Conditional expressions let the output depend on a value or pattern in the input. Use them to classify records or change a selected part of a nested document while retaining the rest.

Classify With match

%files 1.0
input json
output json
---
payload map (amt) -> amt match {
  case a if a < 100 -> "small"
  case a if a < 1000 -> "medium"
  else -> "large"
}

[5,150,1500] → ["small","medium","large"]

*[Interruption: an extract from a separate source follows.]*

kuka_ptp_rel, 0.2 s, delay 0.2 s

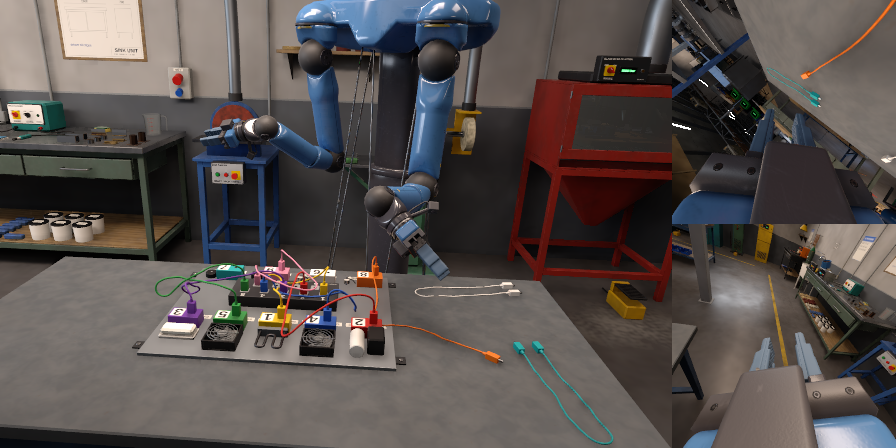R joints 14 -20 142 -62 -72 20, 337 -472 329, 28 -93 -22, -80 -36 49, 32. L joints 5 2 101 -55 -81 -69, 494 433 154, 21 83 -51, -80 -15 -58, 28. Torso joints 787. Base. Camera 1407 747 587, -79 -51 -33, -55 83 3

Patch a Nested Value With update

update returns a new structure with the selected path replaced; $ is the existing value at the path.

%files 1.0
input json
output json
---
payload update {
  case role at .user.role -> "admin"
}

{"user":{"name":"sam","role":"basic"}} → {"user":{"name":"sam","role":"admin"}}

Tips and Gotchas

  • Parenthesize UFCS stages with bare lambdas. In a filter (x) -> x.ok map (x) -> x.id, the map is parsed as part of the filter lambda's body. Wrap each stage: (a filter (x) -> x.ok) map (x) -> x.id. (Prefix calls — map(filter(a, …), …) — avoid the issue entirely.)
  • Object keys are dynamic with [(key)] or .(key). Plain obj[key] is array indexing and returns null on an object.
  • Date/time formats are strftime. Use %Y-%m-%d, %m/%d/%Y, etc. Java-style yyyy-MM-dd is treated as literal text.
  • sumBy/avg return decimals. Totals come back as 17.0, not 17.
  • No pipe operator. Chain with UFCS (receiver fn(args)) or thread a whole value with then. See Functions & Lambdas.
  • replace is literal; matches is unanchored. Use remove for regex deletion and replace or replaceAll for literal replacement (Strings).